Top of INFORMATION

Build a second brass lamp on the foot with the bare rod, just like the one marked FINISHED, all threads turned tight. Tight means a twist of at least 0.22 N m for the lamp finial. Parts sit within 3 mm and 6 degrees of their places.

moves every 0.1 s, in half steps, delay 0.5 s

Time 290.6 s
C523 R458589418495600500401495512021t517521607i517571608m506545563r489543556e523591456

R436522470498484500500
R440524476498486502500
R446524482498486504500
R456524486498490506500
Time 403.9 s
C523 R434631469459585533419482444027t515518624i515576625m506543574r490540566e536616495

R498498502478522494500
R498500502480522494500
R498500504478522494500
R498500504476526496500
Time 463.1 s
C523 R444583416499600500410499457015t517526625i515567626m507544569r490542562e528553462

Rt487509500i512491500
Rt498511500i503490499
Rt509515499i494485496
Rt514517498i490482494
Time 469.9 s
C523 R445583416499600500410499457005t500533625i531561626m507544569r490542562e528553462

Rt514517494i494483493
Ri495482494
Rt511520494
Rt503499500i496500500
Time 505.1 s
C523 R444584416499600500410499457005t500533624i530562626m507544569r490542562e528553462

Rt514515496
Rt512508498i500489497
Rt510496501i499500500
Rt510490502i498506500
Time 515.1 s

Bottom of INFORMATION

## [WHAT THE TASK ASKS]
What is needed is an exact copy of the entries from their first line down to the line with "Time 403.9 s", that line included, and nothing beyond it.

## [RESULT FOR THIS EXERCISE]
Build a second brass lamp on the foot with the bare rod, just like the one marked FINISHED, all threads turned tight. Tight means a twist of at least 0.22 N m for the lamp finial. Parts sit within 3 mm and 6 degrees of their places.

moves every 0.1 s, in half steps, delay 0.5 s

Time 290.6 s
C523 R458589418495600500401495512021t517521607i517571608m506545563r489543556e523591456

R436522470498484500500
R440524476498486502500
R446524482498486504500
R456524486498490506500
Time 403.9 s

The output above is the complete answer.